- Born: Catherine Bradley Murray September 18, 1925
- Died: April 22, 2009 (aged 83)
- Occupation: fashion editor
- Spouse: Alessandro di Montezemolo
- Relatives: Jeanne Murray Vanderbilt (sister) Thomas E. Murray (grandfather)

= Catherine Murray di Montezemolo =

American fashion editor

Catherine Murray di Montezemolo (née Catherine Bradley Murray; September 18, 1925 - April 22, 2009) was an American fashion editor with a prominent position in Southampton society.

Di Montezemolo was born to a wealthy family — her grandfather was the prolific inventor and engineer, Thomas E. Murray, who together with Thomas Edison helped to found the NY-based utility, Con Edison, in the early twentieth century. The Murray family was the main subject of Stephen Birmingham's book Real Lace: America's Irish Rich and John Corry's Golden Clan: The Murrays, the McDonnells, & the Irish American Aristocracy. Di Montezemelo attended Catholic school in Suffern, New York. After graduation, she took a job at Vogue, where she worked for 30 years. She advised and promoted the work of young designers such as Anne Fogarty and Claire McCardell.

Athletic, she was an early student of Joseph Pilates.

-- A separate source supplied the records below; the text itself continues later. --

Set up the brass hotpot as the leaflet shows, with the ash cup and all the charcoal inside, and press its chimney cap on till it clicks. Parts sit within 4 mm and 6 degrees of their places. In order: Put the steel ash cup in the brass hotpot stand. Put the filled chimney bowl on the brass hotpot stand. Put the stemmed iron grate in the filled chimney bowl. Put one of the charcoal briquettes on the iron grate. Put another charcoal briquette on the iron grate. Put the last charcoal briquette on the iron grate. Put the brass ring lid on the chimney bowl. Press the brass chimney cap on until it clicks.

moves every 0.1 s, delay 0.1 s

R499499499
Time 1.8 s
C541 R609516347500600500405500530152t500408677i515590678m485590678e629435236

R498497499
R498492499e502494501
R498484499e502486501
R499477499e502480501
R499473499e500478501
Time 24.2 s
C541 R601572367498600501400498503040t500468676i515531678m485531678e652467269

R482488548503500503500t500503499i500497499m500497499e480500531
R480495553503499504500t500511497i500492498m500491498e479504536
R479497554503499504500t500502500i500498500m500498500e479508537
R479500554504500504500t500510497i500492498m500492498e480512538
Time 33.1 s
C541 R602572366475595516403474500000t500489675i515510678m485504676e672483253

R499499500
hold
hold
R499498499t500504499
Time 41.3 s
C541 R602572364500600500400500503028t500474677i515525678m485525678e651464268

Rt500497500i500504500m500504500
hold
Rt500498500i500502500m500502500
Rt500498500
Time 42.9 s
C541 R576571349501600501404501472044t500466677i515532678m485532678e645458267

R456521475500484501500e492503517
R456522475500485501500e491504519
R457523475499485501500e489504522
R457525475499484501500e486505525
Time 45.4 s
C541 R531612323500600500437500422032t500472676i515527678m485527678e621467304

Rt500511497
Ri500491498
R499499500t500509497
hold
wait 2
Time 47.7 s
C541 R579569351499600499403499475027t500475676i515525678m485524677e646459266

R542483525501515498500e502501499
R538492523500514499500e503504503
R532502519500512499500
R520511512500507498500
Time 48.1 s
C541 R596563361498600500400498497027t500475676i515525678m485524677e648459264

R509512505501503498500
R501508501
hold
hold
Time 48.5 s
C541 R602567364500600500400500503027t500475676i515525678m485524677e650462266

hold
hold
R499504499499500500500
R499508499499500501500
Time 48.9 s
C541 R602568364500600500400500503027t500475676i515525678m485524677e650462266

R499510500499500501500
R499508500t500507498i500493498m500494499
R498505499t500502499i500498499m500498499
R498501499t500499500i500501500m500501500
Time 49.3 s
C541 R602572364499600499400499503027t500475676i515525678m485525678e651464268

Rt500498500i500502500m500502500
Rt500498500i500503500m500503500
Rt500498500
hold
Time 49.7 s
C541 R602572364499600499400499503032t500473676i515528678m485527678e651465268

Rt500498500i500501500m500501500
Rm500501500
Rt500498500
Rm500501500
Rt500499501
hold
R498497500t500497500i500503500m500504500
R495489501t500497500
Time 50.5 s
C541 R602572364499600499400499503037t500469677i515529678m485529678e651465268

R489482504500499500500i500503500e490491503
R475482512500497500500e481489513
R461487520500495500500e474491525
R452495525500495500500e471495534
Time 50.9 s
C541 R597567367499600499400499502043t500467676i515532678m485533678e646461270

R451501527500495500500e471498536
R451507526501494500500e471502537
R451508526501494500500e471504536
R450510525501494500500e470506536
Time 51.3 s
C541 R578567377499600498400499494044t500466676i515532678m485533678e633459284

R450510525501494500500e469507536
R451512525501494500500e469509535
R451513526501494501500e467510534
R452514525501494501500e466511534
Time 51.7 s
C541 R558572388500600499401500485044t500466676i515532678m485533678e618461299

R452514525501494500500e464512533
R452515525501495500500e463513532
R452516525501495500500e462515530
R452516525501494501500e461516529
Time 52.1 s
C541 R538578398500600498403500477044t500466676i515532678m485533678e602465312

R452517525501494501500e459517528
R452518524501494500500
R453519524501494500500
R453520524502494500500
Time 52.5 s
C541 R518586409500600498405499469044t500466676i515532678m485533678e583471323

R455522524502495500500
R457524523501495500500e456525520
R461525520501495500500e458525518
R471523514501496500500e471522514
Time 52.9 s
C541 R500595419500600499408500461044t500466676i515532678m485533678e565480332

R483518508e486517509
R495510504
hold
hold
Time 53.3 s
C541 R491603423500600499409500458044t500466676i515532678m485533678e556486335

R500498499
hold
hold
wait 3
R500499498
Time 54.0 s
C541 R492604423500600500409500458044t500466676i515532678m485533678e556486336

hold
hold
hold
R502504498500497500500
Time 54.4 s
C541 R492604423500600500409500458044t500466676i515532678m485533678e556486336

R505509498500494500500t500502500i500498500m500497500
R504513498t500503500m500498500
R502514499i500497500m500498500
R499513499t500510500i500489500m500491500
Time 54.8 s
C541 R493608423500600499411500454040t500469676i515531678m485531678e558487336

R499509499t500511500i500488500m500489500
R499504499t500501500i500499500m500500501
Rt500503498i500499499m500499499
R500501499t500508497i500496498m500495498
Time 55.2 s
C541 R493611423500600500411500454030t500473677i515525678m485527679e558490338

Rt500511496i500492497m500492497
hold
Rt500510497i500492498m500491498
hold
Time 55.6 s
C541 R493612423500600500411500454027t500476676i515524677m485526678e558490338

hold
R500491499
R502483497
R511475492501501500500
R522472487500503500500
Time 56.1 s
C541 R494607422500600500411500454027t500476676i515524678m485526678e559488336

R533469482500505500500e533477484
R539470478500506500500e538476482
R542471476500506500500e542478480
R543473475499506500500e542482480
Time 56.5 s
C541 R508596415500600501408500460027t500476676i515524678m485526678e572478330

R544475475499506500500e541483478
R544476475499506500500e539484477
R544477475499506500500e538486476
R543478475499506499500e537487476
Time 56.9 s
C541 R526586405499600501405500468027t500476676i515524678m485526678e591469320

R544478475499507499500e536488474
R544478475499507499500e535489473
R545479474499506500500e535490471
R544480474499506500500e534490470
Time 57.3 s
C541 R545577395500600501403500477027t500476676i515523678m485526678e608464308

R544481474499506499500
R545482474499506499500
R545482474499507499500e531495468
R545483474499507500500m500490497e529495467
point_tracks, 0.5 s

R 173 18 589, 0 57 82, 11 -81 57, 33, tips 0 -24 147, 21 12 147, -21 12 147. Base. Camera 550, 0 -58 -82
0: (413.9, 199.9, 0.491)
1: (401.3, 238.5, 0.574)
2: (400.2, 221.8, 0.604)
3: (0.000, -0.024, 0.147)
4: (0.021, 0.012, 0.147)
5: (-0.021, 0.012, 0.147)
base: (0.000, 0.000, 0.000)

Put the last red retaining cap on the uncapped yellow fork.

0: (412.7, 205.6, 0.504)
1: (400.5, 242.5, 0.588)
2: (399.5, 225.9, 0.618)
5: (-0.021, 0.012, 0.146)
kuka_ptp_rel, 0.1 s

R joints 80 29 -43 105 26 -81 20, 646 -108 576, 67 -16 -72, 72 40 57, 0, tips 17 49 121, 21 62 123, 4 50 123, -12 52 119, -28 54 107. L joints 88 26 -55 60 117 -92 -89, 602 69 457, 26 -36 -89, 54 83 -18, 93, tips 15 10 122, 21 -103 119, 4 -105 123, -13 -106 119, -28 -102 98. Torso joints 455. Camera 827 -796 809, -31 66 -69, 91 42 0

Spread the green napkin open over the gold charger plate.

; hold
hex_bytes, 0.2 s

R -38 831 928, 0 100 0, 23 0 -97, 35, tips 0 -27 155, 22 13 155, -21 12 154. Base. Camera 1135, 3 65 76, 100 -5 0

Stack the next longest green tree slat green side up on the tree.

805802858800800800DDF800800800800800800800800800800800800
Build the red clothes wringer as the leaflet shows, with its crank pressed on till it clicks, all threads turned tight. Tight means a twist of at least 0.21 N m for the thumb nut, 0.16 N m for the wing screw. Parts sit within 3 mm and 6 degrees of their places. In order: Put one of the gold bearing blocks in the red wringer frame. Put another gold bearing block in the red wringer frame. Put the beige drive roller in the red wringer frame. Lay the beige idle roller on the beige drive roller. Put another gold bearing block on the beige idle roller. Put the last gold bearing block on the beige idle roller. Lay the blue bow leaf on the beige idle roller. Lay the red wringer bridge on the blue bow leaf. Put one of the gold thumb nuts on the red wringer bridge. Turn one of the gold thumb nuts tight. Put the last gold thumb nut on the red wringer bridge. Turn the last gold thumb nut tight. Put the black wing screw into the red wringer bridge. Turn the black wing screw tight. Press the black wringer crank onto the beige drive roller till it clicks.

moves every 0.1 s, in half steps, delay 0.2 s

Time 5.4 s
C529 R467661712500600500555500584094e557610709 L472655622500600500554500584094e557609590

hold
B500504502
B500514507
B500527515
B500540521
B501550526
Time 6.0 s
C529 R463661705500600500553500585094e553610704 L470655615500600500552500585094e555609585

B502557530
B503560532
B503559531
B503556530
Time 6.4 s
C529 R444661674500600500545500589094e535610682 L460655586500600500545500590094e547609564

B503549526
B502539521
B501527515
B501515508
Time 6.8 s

In 1945, her eldest sister Jeanne Lourdes Murray (1919-2013) married the American billionaire Alfred Gwynne Vanderbilt Jr.

In 1958, she married an Italian nobleman, Alessandro di Montezemolo (Nobile of the Marchesi di Montezemolo), who was a senior executive at Marsh & McLennan.

In 1961, her other elder sister Patricia Roche Murray (1920-2018) married the American tennis champion Sidney Wood and one year after his death, in 2010, the former U.S. Ambassador Edward N. Ney.

Catherine di Montezemolo and her husband became fixtures in the Southampton, where she spent her summers as a child on a vast beachfront property along Wickapogue Road that came to be known as the "Murray Compound" because so many family members built houses near one another. Until the 1970s, the only residents of the 250 acre plot were the Murrays and their cousins, the McDonnells.

She left Vogue in the late 1970s. Later, she designed her own fashion collection and was active in Southampton charity activity.

Di Montezemolo died at age 83 of chronic obstructive pulmonary disease.